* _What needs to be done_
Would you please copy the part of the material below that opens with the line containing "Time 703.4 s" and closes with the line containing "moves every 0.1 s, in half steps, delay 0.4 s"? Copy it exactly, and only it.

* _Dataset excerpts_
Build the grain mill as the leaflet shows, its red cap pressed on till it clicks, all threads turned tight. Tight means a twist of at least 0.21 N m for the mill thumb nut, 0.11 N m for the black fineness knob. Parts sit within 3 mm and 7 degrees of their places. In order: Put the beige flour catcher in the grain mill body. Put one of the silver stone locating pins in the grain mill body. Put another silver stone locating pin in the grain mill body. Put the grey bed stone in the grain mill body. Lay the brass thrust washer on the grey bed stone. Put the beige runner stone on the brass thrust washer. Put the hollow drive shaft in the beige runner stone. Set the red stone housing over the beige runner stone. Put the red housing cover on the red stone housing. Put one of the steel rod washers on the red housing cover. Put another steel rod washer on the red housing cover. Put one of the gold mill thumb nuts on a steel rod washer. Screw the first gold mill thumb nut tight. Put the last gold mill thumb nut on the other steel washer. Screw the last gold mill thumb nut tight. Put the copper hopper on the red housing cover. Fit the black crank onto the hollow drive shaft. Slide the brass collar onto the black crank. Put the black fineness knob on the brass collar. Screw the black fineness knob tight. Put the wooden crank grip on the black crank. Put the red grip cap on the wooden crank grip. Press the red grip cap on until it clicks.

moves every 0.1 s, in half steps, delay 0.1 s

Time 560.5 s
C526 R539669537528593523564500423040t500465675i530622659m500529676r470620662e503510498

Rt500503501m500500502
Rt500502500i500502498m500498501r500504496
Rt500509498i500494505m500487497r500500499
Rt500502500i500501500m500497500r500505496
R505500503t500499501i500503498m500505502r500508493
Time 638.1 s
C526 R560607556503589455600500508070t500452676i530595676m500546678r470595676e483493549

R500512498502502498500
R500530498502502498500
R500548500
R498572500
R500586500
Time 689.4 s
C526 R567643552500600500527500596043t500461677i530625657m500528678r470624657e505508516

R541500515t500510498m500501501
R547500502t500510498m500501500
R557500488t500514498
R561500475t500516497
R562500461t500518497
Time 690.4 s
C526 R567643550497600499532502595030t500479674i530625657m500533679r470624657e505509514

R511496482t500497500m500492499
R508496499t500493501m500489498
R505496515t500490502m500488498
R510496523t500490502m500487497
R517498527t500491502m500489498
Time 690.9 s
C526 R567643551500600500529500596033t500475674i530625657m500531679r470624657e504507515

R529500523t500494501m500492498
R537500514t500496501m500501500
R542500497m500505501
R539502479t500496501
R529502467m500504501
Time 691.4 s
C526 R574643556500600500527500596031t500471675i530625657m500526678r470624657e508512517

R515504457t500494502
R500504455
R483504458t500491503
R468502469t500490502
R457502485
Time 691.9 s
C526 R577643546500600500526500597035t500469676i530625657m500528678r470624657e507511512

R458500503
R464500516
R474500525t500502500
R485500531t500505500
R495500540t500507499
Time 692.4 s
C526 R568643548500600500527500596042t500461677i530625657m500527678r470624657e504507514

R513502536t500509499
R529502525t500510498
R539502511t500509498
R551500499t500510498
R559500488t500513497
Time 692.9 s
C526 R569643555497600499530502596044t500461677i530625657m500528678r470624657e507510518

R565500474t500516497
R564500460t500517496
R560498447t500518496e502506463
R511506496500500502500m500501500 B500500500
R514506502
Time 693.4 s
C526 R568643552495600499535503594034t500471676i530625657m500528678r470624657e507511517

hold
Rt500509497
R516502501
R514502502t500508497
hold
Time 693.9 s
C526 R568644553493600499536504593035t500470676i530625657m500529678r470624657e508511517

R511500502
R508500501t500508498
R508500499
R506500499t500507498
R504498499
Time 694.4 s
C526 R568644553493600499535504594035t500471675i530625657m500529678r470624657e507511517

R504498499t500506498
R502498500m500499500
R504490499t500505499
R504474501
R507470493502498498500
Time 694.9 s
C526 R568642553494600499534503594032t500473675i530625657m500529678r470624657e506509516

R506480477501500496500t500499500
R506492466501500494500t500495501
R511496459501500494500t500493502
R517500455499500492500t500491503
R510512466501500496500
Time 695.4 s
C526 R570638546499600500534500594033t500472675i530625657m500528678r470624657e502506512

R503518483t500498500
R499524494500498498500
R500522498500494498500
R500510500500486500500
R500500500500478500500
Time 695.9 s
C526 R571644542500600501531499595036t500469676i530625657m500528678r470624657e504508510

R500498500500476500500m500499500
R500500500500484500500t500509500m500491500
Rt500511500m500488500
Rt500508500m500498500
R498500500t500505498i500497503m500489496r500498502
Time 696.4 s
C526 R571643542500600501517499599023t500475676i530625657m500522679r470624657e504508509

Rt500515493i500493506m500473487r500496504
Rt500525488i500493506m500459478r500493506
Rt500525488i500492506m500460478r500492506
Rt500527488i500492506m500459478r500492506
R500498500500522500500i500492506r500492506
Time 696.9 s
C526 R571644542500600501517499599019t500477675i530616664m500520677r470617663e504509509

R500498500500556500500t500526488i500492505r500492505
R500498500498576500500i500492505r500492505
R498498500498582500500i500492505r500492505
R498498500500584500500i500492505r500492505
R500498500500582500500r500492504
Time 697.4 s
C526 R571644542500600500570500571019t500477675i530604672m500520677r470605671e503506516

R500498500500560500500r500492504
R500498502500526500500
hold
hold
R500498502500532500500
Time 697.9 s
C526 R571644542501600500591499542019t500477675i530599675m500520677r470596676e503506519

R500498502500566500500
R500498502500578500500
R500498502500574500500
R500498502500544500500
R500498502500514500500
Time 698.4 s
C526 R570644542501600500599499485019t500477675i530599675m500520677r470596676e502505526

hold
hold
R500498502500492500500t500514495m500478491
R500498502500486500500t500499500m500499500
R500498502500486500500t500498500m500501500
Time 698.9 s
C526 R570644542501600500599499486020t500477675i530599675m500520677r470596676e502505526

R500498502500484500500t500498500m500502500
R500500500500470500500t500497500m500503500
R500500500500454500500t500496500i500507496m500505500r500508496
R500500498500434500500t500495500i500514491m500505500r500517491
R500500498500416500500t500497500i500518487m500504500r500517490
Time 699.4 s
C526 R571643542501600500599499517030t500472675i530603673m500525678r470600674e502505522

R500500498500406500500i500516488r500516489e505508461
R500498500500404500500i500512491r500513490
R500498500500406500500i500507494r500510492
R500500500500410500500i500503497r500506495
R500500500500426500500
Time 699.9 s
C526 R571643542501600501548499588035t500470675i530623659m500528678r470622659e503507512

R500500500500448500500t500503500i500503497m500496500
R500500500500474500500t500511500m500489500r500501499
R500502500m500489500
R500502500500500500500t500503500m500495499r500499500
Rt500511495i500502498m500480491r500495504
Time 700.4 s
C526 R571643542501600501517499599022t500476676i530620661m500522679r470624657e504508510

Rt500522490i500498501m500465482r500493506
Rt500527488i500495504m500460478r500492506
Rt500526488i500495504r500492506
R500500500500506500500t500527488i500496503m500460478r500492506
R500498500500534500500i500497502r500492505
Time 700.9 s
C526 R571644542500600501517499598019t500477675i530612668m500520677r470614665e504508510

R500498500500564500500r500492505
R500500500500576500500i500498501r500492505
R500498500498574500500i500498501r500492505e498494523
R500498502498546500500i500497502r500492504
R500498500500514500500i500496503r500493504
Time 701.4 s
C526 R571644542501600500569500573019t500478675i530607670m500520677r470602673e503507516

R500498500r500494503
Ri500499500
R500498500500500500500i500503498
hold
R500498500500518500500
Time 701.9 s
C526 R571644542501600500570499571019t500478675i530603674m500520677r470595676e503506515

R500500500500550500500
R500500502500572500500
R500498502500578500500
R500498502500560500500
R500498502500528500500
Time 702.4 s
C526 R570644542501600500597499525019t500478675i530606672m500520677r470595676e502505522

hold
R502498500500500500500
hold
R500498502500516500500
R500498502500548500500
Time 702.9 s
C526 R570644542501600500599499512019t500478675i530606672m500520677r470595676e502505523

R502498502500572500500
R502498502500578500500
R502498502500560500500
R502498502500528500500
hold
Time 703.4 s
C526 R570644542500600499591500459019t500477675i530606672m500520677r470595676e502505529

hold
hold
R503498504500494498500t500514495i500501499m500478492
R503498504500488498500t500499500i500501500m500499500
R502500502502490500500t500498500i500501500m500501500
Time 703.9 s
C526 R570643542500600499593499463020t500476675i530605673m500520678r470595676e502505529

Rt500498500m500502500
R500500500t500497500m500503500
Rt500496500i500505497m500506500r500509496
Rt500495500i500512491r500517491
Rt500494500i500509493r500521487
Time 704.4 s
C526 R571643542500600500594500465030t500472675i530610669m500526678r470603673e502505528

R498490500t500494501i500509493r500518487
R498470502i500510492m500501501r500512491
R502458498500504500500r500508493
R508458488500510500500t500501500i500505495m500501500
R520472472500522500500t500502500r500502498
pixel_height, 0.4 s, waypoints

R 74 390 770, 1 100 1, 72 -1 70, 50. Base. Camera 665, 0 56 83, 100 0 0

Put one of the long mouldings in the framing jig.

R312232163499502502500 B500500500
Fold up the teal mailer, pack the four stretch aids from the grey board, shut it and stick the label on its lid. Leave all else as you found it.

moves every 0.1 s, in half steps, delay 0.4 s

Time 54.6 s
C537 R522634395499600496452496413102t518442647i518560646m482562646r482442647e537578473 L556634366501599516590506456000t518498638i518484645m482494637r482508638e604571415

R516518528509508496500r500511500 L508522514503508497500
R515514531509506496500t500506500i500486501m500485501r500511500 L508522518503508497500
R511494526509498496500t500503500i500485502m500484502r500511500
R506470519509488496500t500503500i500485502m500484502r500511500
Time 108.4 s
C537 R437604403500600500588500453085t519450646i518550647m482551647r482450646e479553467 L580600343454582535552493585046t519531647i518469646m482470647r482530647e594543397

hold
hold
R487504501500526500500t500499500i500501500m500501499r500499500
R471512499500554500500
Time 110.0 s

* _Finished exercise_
Time 703.4 s
C526 R570644542500600499591500459019t500477675i530606672m500520677r470595676e502505529

hold
hold
R503498504500494498500t500514495i500501499m500478492
R503498504500488498500t500499500i500501500m500499500
R502500502502490500500t500498500i500501500m500501500
Time 703.9 s
C526 R570643542500600499593499463020t500476675i530605673m500520678r470595676e502505529

Rt500498500m500502500
R500500500t500497500m500503500
Rt500496500i500505497m500506500r500509496
Rt500495500i500512491r500517491
Rt500494500i500509493r500521487
Time 704.4 s
C526 R571643542500600500594500465030t500472675i530610669m500526678r470603673e502505528

R498490500t500494501i500509493r500518487
R498470502i500510492m500501501r500512491
R502458498500504500500r500508493
R508458488500510500500t500501500i500505495m500501500
R520472472500522500500t500502500r500502498
pixel_height, 0.4 s, waypoints

R 74 390 770, 1 100 1, 72 -1 70, 50. Base. Camera 665, 0 56 83, 100 0 0

Put one of the long mouldings in the framing jig.

R312232163499502502500 B500500500
Fold up the teal mailer, pack the four stretch aids from the grey board, shut it and stick the label on its lid. Leave all else as you found it.

moves every 0.1 s, in half steps, delay 0.4 s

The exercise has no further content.